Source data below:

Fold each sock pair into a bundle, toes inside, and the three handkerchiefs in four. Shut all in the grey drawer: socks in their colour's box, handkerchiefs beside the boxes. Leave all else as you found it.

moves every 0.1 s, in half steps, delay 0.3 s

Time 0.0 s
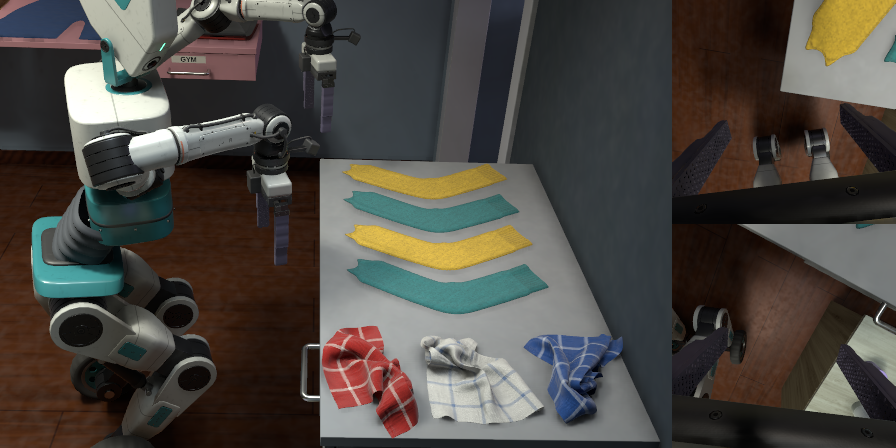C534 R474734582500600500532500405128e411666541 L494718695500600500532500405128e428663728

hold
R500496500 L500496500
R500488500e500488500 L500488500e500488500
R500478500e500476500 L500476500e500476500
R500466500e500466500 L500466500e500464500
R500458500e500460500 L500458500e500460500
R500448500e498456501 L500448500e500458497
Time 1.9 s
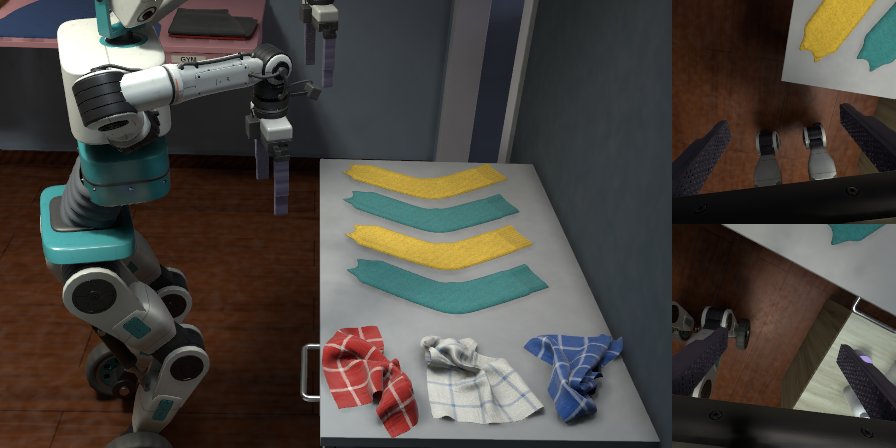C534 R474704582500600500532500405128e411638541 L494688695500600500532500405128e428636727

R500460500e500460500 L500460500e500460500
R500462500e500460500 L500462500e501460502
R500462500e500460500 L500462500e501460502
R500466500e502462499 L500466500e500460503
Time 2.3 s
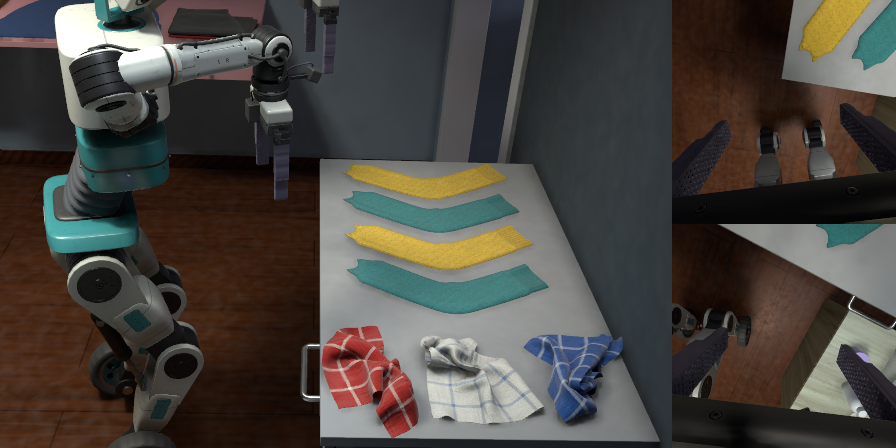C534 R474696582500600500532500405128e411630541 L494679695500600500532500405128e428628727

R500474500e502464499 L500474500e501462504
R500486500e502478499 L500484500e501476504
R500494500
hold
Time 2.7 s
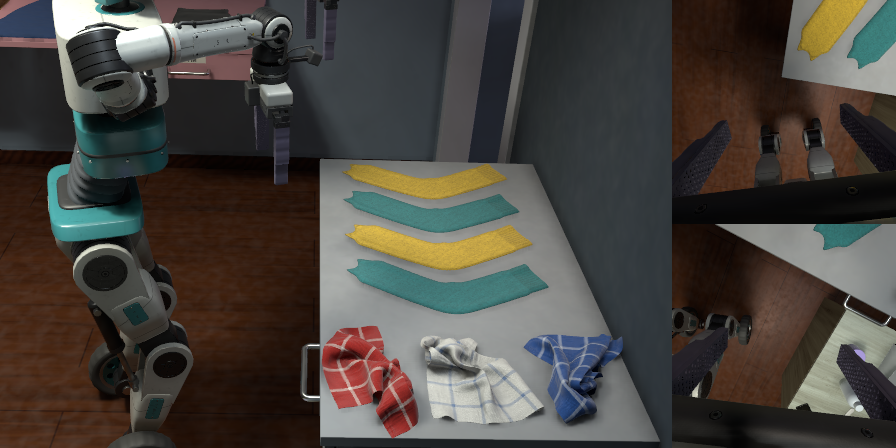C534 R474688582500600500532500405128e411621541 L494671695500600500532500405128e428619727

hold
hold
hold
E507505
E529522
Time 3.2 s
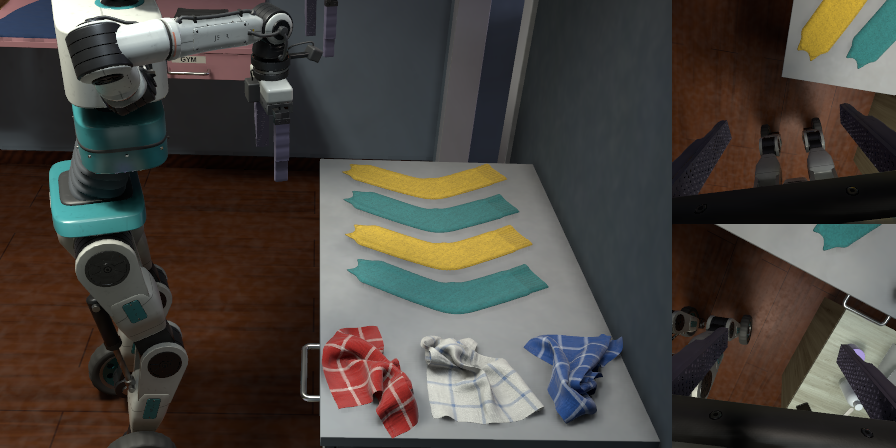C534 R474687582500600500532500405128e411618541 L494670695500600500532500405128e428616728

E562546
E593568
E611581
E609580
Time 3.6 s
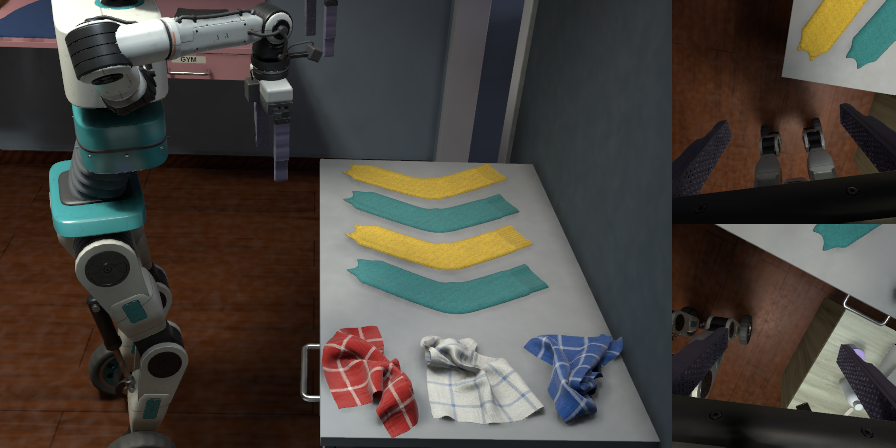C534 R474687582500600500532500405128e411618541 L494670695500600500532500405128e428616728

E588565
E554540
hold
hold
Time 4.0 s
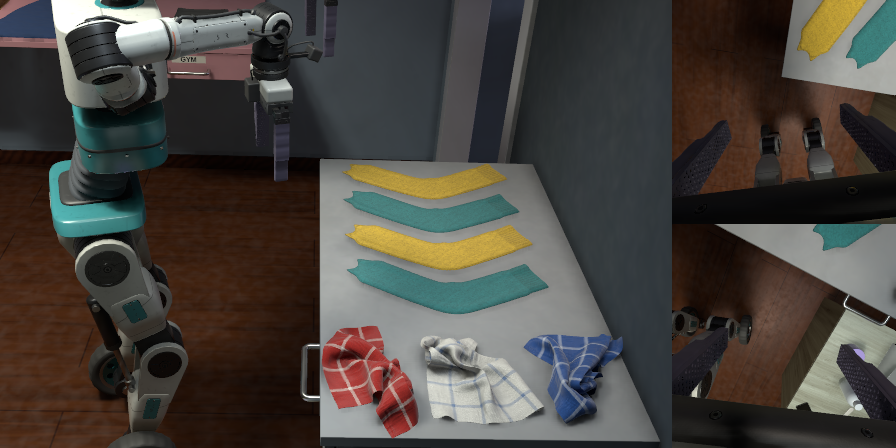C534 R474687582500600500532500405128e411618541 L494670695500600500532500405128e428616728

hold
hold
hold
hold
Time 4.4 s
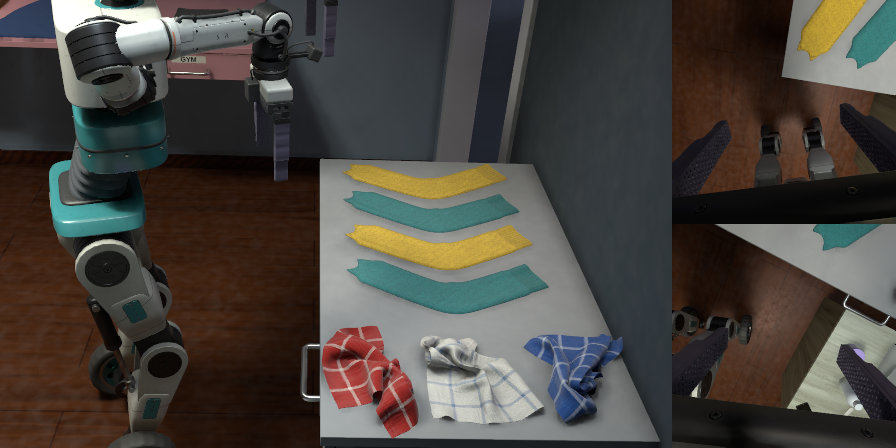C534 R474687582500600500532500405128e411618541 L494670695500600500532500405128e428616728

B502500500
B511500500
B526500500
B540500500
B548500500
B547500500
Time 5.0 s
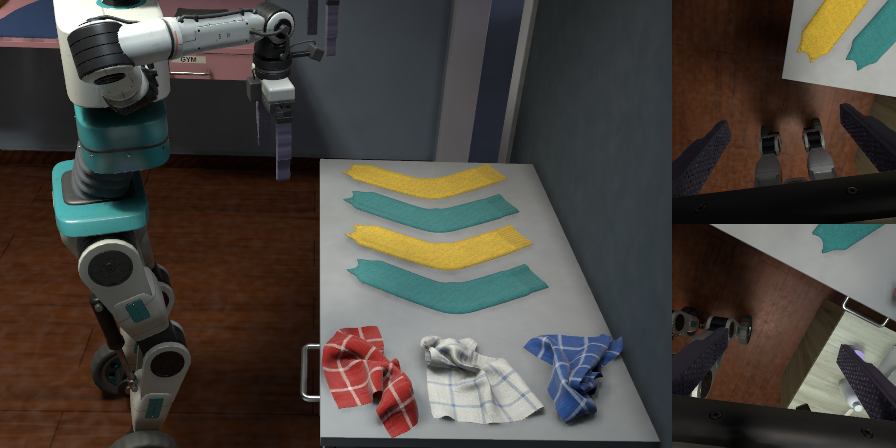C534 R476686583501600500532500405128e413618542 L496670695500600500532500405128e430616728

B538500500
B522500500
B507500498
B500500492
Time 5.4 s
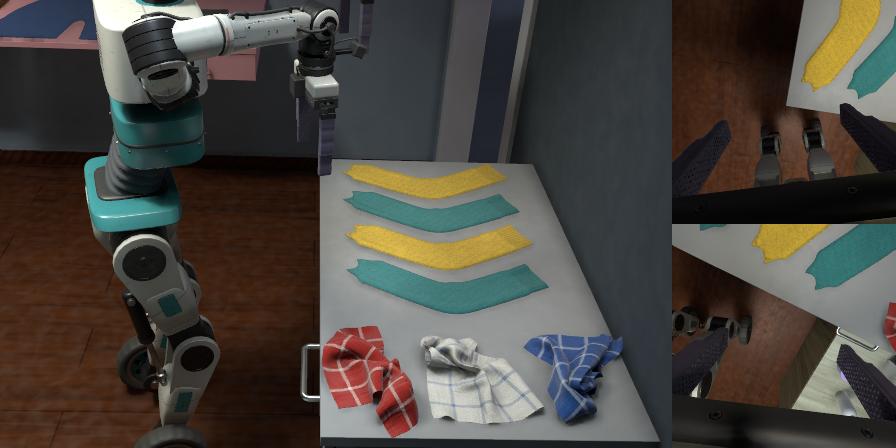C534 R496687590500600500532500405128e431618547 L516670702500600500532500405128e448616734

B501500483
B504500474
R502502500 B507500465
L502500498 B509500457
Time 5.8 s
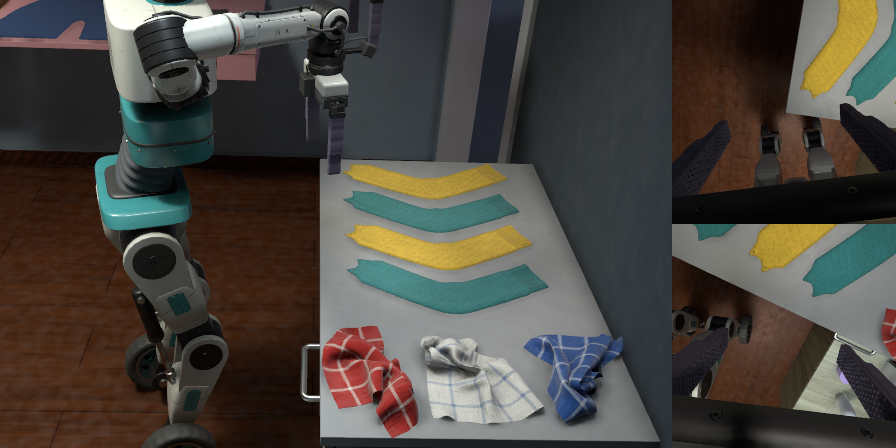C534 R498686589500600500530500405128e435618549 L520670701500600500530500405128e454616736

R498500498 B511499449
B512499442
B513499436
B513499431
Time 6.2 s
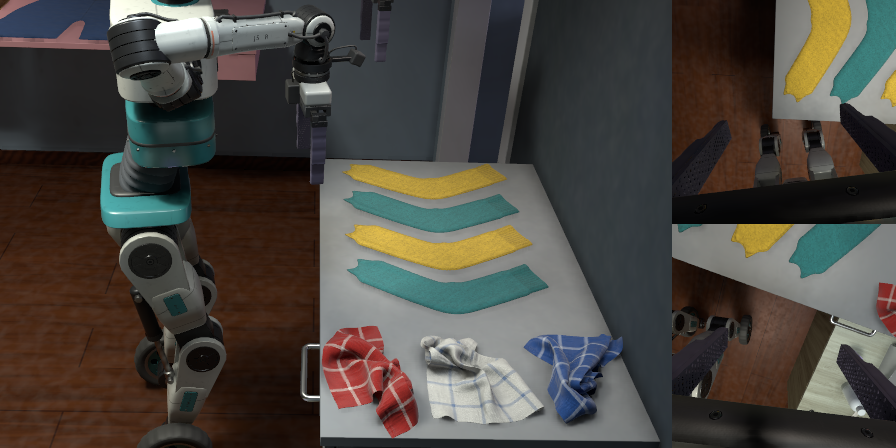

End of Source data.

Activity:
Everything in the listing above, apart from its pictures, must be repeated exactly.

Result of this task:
Fold each sock pair into a bundle, toes inside, and the three handkerchiefs in four. Shut all in the grey drawer: socks in their colour's box, handkerchiefs beside the boxes. Leave all else as you found it.

moves every 0.1 s, in half steps, delay 0.3 s

Time 0.0 s
C534 R474734582500600500532500405128e411666541 L494718695500600500532500405128e428663728

hold
R500496500 L500496500
R500488500e500488500 L500488500e500488500
R500478500e500476500 L500476500e500476500
R500466500e500466500 L500466500e500464500
R500458500e500460500 L500458500e500460500
R500448500e498456501 L500448500e500458497
Time 1.9 s
C534 R474704582500600500532500405128e411638541 L494688695500600500532500405128e428636727

R500460500e500460500 L500460500e500460500
R500462500e500460500 L500462500e501460502
R500462500e500460500 L500462500e501460502
R500466500e502462499 L500466500e500460503
Time 2.3 s
C534 R474696582500600500532500405128e411630541 L494679695500600500532500405128e428628727

R500474500e502464499 L500474500e501462504
R500486500e502478499 L500484500e501476504
R500494500
hold
Time 2.7 s
C534 R474688582500600500532500405128e411621541 L494671695500600500532500405128e428619727

hold
hold
hold
E507505
E529522
Time 3.2 s
C534 R474687582500600500532500405128e411618541 L494670695500600500532500405128e428616728

E562546
E593568
E611581
E609580
Time 3.6 s
C534 R474687582500600500532500405128e411618541 L494670695500600500532500405128e428616728

E588565
E554540
hold
hold
Time 4.0 s
C534 R474687582500600500532500405128e411618541 L494670695500600500532500405128e428616728

hold
hold
hold
hold
Time 4.4 s
C534 R474687582500600500532500405128e411618541 L494670695500600500532500405128e428616728

B502500500
B511500500
B526500500
B540500500
B548500500
B547500500
Time 5.0 s
C534 R476686583501600500532500405128e413618542 L496670695500600500532500405128e430616728

B538500500
B522500500
B507500498
B500500492
Time 5.4 s
C534 R496687590500600500532500405128e431618547 L516670702500600500532500405128e448616734

B501500483
B504500474
R502502500 B507500465
L502500498 B509500457
Time 5.8 s
C534 R498686589500600500530500405128e435618549 L520670701500600500530500405128e454616736

R498500498 B511499449
B512499442
B513499436
B513499431
Time 6.2 s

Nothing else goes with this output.